Efficient hydrosilylation reaction in polymer blending: An original approach to structure PA12/PDMS blends at multiscales

An in situ amide hydrosilylation reaction was developed to prepare polyamide 12 (PA12)/polysiloxane copolymers by reactive blending. This reaction is focused on the addition of hydrogenosilane groups (SiH) from polysiloxane to the carbonyl group from the PA12 amide function. To evidence this carbonyl hydrosilylation onto an amide based polymer, an approach on model compounds (use of N-methylpropionamide) was carried out. The mechanism and kinetics were investigated with multinuclear NMR (1H, 13C and 29Si). During kinetics studies, the concentration of N-silylated copolymers can reach 70 mol% after 2 h reaction at 100 °C. Amide hydrosilylation reaction was extended to the reactive blending of polyamide 12 with PDMS-SiH under molten processing conditions. Formation of a structured blend was investigated by rheology and electronic microscopy at different scales. The impact of both shearing and reaction on the final morphology was deeply studied and the interfacial enhancement by compatibilization was confirmed. As a result, the dispersion of PDMS domains decreased from 3 to 4 μm to around 0.8 μm in diameter forming submicronic morphology.
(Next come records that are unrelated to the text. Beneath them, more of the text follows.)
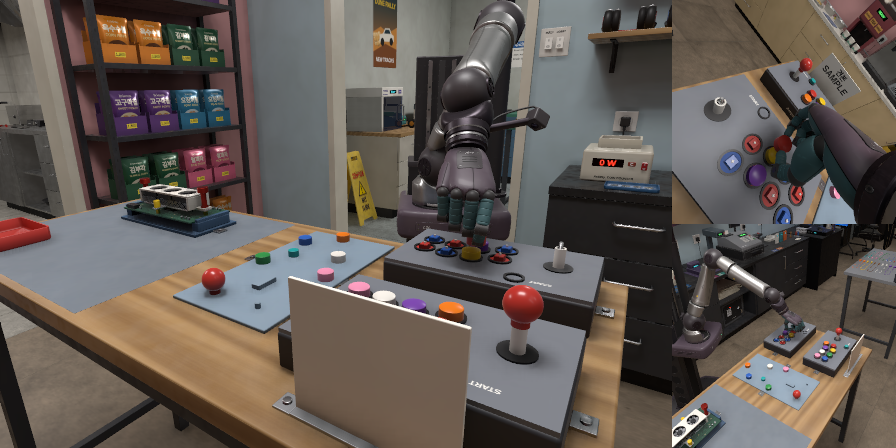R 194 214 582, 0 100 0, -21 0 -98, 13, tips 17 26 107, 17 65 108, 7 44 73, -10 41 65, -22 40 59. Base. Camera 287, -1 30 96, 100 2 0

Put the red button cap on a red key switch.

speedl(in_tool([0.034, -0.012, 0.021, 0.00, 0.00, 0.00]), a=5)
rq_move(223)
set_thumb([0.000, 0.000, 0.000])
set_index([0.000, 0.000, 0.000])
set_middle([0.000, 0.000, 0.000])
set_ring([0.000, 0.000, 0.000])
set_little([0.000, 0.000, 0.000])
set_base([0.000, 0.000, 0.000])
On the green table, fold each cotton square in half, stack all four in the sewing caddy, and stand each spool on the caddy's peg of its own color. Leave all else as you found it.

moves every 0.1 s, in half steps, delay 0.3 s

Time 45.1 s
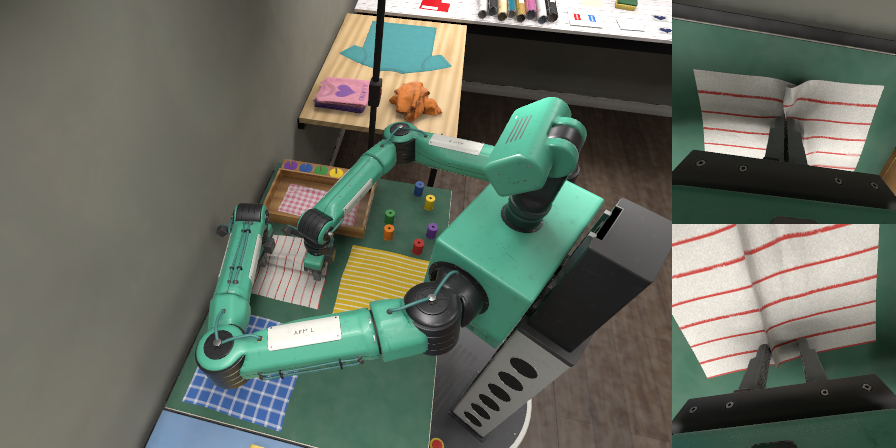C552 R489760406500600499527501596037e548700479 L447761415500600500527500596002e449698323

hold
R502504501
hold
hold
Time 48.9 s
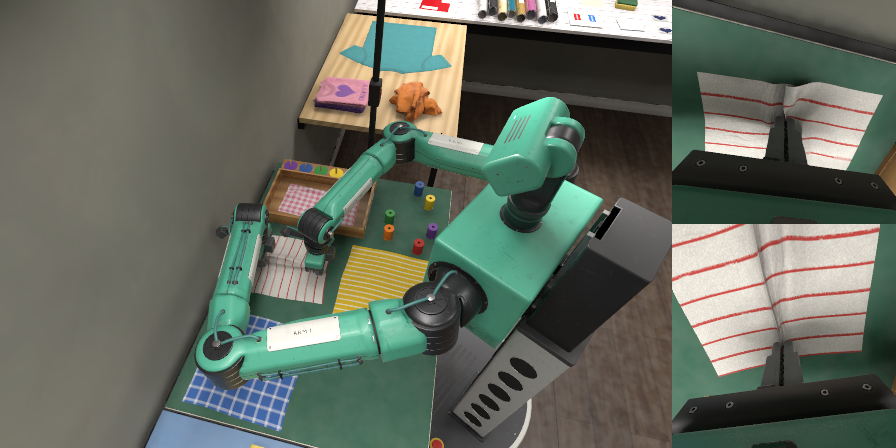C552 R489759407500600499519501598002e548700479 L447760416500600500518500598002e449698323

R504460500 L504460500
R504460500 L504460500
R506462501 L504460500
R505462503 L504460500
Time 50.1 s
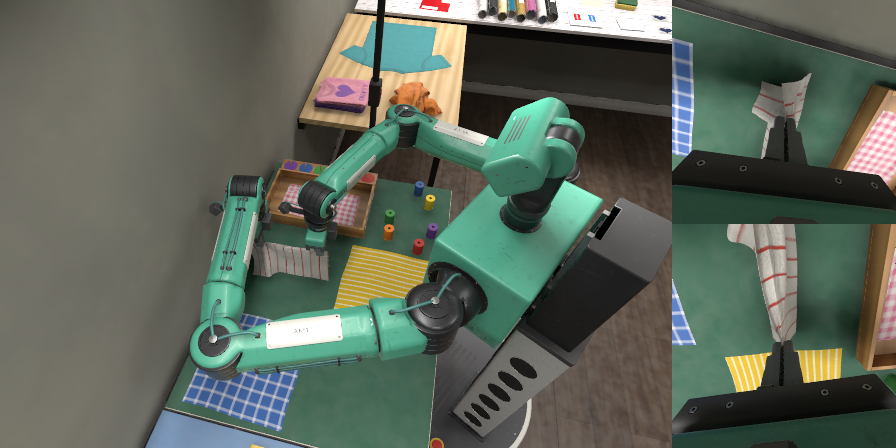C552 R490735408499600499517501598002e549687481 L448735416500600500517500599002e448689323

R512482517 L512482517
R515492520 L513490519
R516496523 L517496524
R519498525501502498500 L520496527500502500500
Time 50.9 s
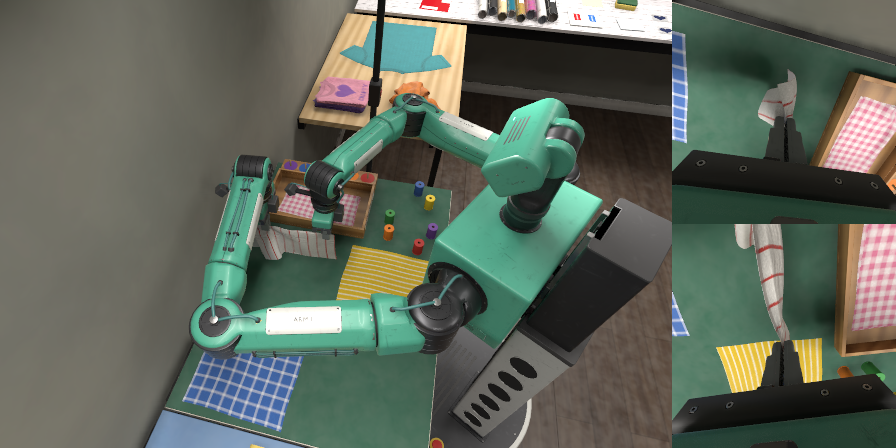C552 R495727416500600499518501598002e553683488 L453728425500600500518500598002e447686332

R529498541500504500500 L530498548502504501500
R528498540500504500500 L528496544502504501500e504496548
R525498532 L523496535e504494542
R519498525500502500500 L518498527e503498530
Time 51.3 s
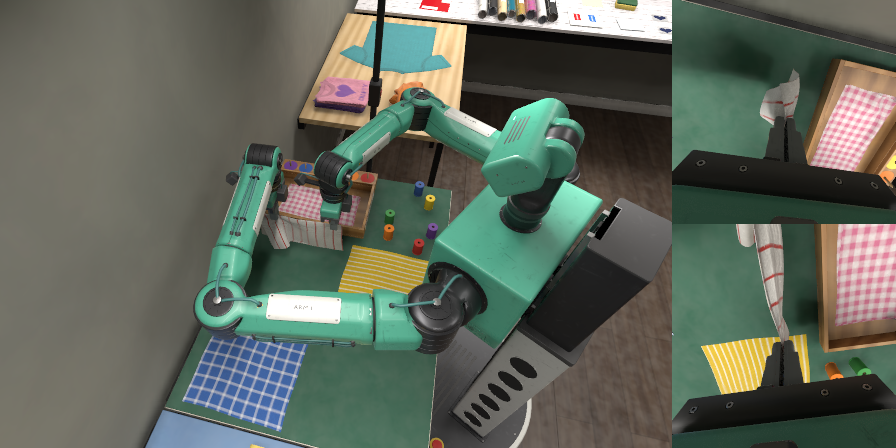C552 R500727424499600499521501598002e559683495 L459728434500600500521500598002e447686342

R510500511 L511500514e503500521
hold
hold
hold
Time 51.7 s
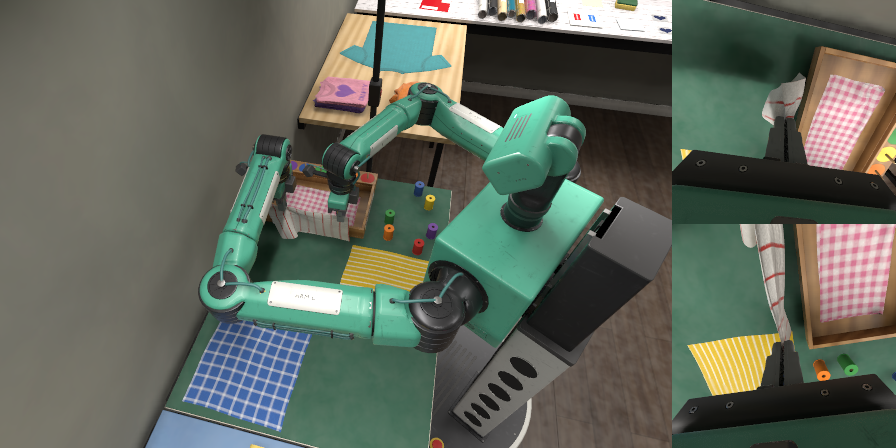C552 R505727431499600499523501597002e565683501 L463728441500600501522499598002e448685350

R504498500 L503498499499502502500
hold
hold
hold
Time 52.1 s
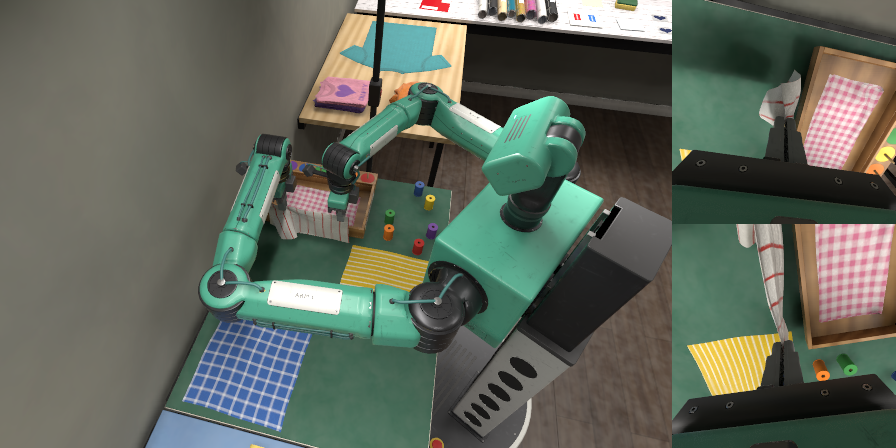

Furthermore, it was possible to control the dispersion of PDMS at different scales by modifying the physico-chemical parameters (molar mass and functionality) of both components. [Display omitted] •Efficient reactive compatibilization in PA12/PDMS-SiH blend was achieved through ruthenium-catalyzed hydrosilylation.•The compatibilization relies on formation of N-silylated copolymers through reaction.•A second gel-based dispersion with a nano size comes from PDMS self-crosslinking.